Noosphere89 comments on AI Safety Endgame Stories

Noosphere89 28 Sep 2022 22:09 UTC
1 point
0

Counterfactual Impact and Power-Seeking

It worries me that many of the most promising theories of impact for alignment end up with the structure “acquire power, then use it for good”.

This seems to be a result of the counterfactual impact framing and a bias towards simple plans. You are a tiny agent in an unfathomably large world, trying to intervene on what may be the biggest event in human history. If you try to generate stories where you have a clear, simple counterfactual impact, most of them will involve power-seeking for the usual instrumental convergence reasons. Power-seeking might be necessary sometimes, but it seems extremely dangerous as a general attitude; ironically human power-seeking is one of the key drivers of AI x-risk to begin with. Benjamin Ross Hoffman writes beautifully about this problem in Against responsibility.

I don’t have any good solutions, other than a general bias away from power-seeking strategies and towards strategies involving cooperation, dealism, and reducing transaction costs. I think the pivotal act framing is particularly dangerous, and aiming to delay existential catastrophe rather than preventing it completely is a better policy for most actors.

This is why AI risk is so high, in a nutshell.

Yet unlike this post (or Benjamin Ross Hoffman’s post), I think this was a sad, but crucially necessary decision.
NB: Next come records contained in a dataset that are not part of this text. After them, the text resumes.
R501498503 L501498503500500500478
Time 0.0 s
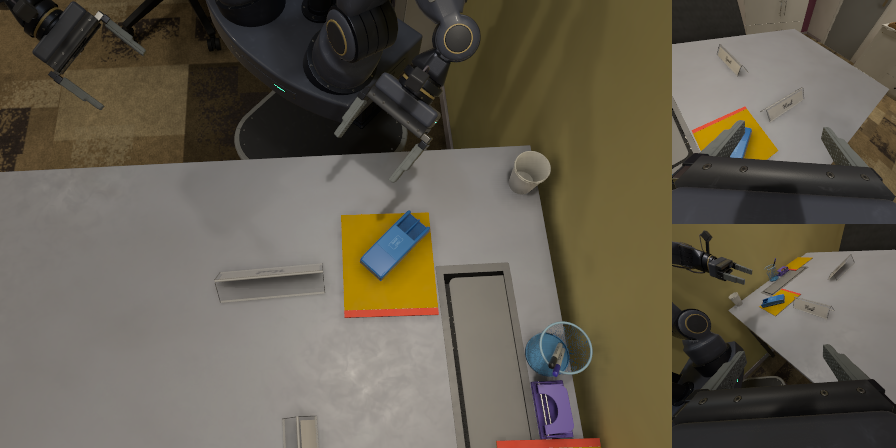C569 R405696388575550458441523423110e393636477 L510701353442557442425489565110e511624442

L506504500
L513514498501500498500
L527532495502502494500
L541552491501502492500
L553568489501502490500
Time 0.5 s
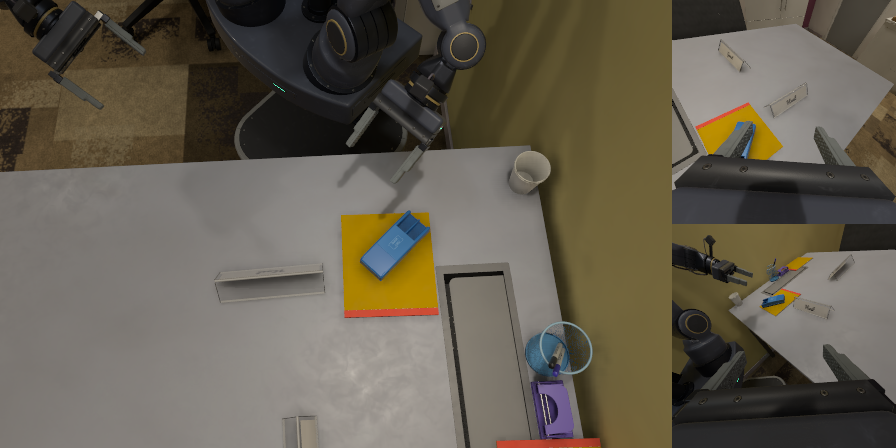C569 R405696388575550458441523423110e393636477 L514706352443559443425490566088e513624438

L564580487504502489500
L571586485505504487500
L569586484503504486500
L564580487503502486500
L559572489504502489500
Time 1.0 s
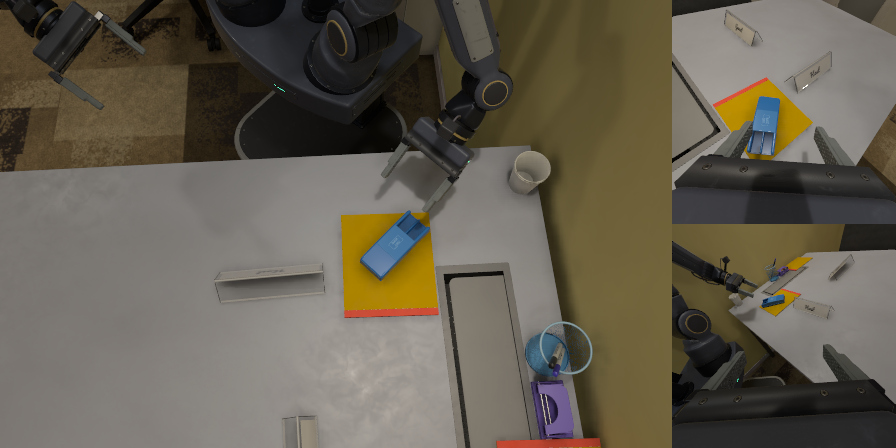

I think the option you propose is at least partially a fabricated option. I think a lot of the reason is people dearly want to there be a better option, even if it’s not there.
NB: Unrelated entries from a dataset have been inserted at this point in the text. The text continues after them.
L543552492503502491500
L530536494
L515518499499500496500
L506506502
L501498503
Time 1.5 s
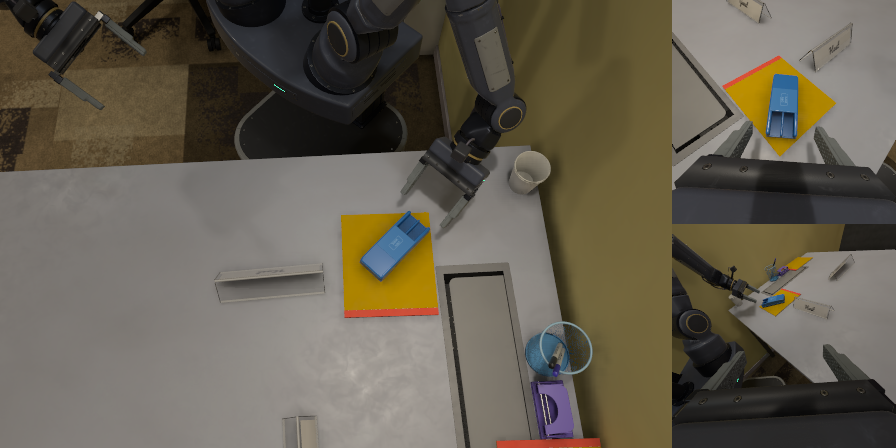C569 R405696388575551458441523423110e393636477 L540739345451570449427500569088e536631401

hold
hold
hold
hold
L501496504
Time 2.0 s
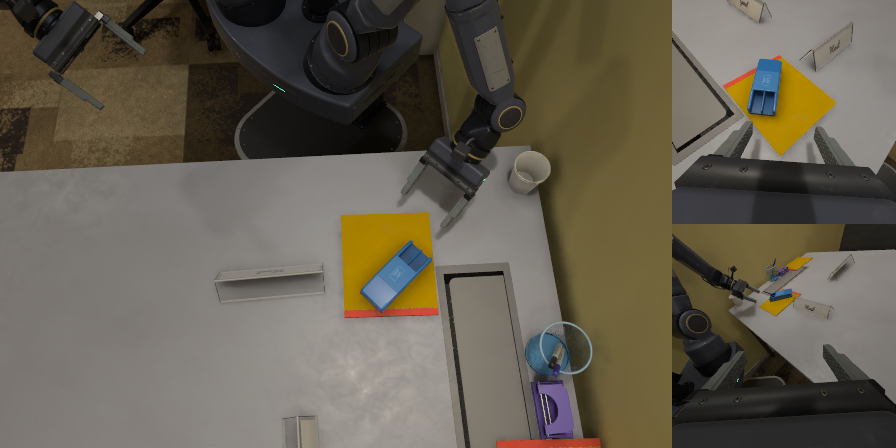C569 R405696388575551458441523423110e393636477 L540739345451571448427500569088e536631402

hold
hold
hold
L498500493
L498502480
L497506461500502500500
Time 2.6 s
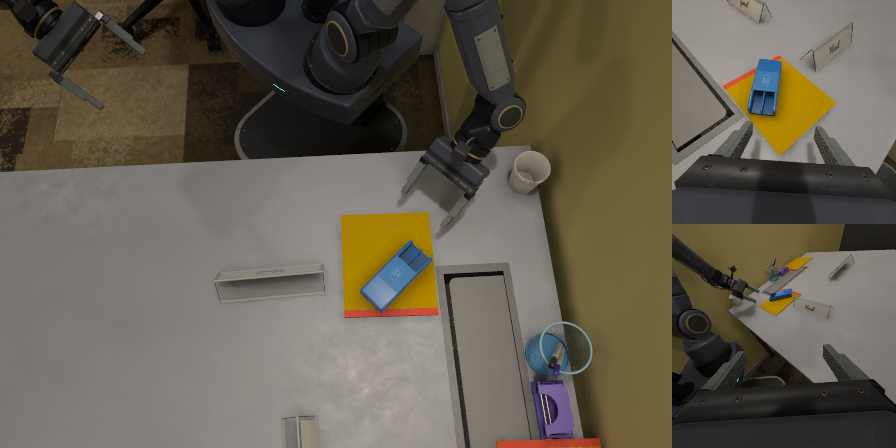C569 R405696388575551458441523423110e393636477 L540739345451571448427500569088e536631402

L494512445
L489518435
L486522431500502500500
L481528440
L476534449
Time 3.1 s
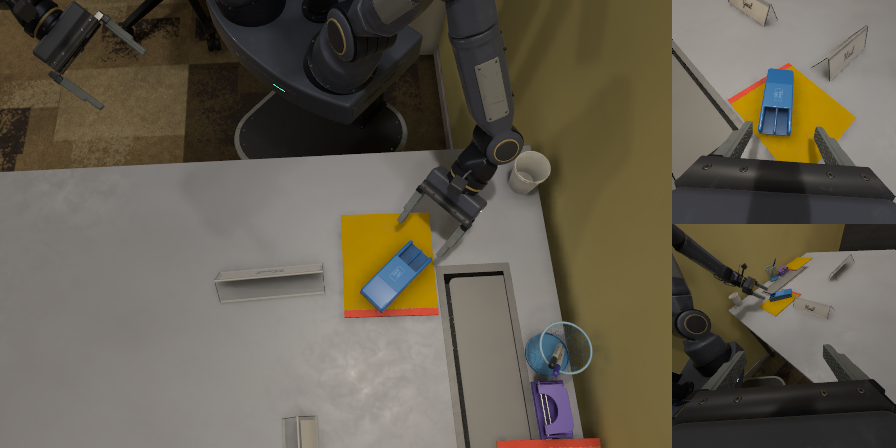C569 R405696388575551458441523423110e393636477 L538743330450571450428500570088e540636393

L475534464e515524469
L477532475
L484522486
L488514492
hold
Link to fabricated options:

https://www.lesswrong.com/posts/gNodQGNoPDjztasbh/lies-damn-lies-and-fabricated-options
- Ivan Vendrov 29 Sep 2022 3:12 UTC
  1 point
  0
  Parent
  Fabricated options are products of incoherent thinking; what is the incoherence you’re pointing out with policies that aim to delay existential catastrophe or reduce transaction costs between existing power centers?
  - Noosphere89 29 Sep 2022 12:47 UTC
    1 point
    0
    Parent
    I think the fabricated option here is just supporting the companies making AI, when my view is that by default, capitalist incentives kill us all due to boosting AI capabilities while doing approximately zero AI safety, in particular deceptive alignment would not be invested in despite this being the majority of the risk.
    
    One of the most important points for AGI safety is the leader in AGI needs a lot of breathing space and leadership ahead of their competitors, and I think this needs to be done semi-unilaterally by an organization not having capitalist incentives, because all the incentives point towards ever faster, not slowing down AGI capabilities. That’s why I think your options are fabricated, because they assume unrealistically good incentives to do what you want.
    - Ivan Vendrov 29 Sep 2022 17:06 UTC
      1 point
      0
      Parent
      I don’t mean to suggest “just supporting the companies” is a good strategy, but there are promising non-power-seeking strategies like “improve collaboration between the leading AI labs” that I think are worth biasing towards.
      Maybe the crux is how strongly capitalist incentives bind AI lab behavior. I think none of the currently leading AI labs (OpenAI, DeepMind, Google Brain) are actually so tightly bound by capitalist incentives that their leaders couldn’t delay AI system deployment by at least a few months, and probably more like several years, before capitalist incentives in the form of shareholder lawsuits or new entrants that poach their key technical staff have a chance to materialize.
      - Noosphere89 29 Sep 2022 17:38 UTC
        1 point
        0
        Parent
        
        Maybe the crux is how strongly capitalist incentives bind AI lab behavior. I think none of the currently leading AI labs (OpenAI, DeepMind, Google Brain) are actually so tightly bound by capitalist incentives that their leaders couldn’t delay AI system deployment by at least a few months, and probably more like several years.
        
        This is the crux, thank you for identifying it.
        
        Yeah, I’m fairly pessimistic for several years time, since I don’t think they’re that special of a company in resisting capitalist nudges and incentives.
        
        And yeah I’m laughing because unless the alignment/safety teams control what capabilities are added, then I do not expect the capabilities teams to stop, because they won’t get paid for that.